When we meet Jack and Patience, the married main characters of Patience (Fantagraphics Books), they’re immediately recognizable as classical Clowes protagonists: sarcastic, self-effacing, caustically dismissive of the universe beyond their own union. The year is 2012, these twentysomethings are barely scraping by in an unnamed city, and Patience is pregnant with their first child. They’re familiar strangers, people we might be but don’t necessarily like, embittered, secretive, mildly freaked out about the future we’re all drifting into. Patience’s past is a dark mystery that Jack doesn’t want any part of; Jack (inexplicably) disguises his career spiral from Patience, in one of Clowes’ logical leaps that beggars a suspension of disbelief. The couple spend hours watching a bearded blowhard hold forth on their large-screen TV; take note of him, and of how incongruous to the couple’s financial health a large-screen TV seems.
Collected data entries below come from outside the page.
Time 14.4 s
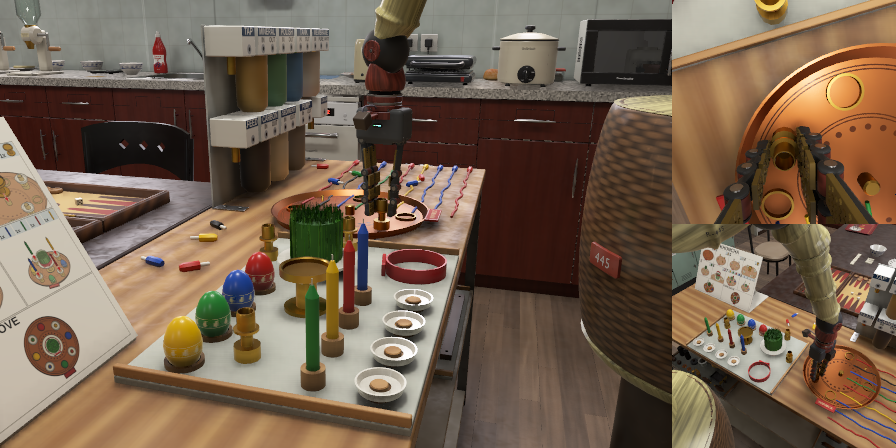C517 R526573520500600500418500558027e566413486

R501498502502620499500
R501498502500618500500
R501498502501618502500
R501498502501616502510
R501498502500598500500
Upon returning from work one afternoon, Jack finds Patience murdered. Jack doesn’t have much time to grieve; police finger him as a suspect, he’s briefly jailed, and an endless quest for Patience’s killer(s) consumes his waking life. Suddenly it’s 2029, with a drunken, despondent Jack narrating this tale of woe to a bar patron who wasn’t paying attention. Clowes depicts the late-2020s, with a shrug, as a context-free dystopian caricature of late-29th century Legion of Super Heroes: call girls rocking impossible melatonin hues, hazmat suits as anti-fashion, monitors that automatically provide blood-alcohol levels, visage-crumpling “hot shots,” robot taxis. The plot kicks in after Jack rescues a call girl who lets slip that one of her other customers might be a time traveler. And from there, a new obsession explodes: what if Jack could return to 2012, and prevent Patience’s murder from occurring?
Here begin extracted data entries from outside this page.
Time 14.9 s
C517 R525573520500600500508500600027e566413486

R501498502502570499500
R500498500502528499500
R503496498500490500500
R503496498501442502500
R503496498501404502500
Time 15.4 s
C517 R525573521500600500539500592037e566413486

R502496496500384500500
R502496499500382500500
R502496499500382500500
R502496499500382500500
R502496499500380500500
Patience is Clowes’ convoluted, 180-page attempt to accomplish that; to say much more story-wise than “things don’t totally go as planned” and “Jack winds up in a handful of whens” would be wading out into spoiler territory. But, thankfully, this setup allows Clowes to tap into vital sub-themes that resonate: the resiliency of true love and the past’s ravages. As Patience rolls forward, Jack hardens into a brutal, tortured person, plagued by physiological impacts of time travel even as he’s granted a far fuller view of his late wife’s tumultuous youth. Clowes’ depictions of the cosmos closing in on Jack have a stark, harrowing quality, and feel sharper than any other illustrations. (Visually, it’s a B or a B+ overall, while the story’s an A+.) A deadpan, almost hardboiled tone reigns supreme—this is a detective novel, in a sense—and the book is well aware that it’s perched upon the shoulders of time-travel fiction giants. But what makes Patience sting and linger in memory that its violence, whirligig, and cliché-trolling is actually in service of something beyond telling a story for the sake of telling one. Narratives full of assholes for their own sakes are boring.

In Patience, Clowes serves up a narrative full of assholes that promotes self-sacrifice for an emotional ideal in the face of certain oblivion. Jack and Patience’s travails may fall slightly short of the Young Adult Lit dreaminess suffusing Becky and Enid’s Ghost World misadventures, but Patience packs a strong punch. Clowes’ day isn’t done just yet.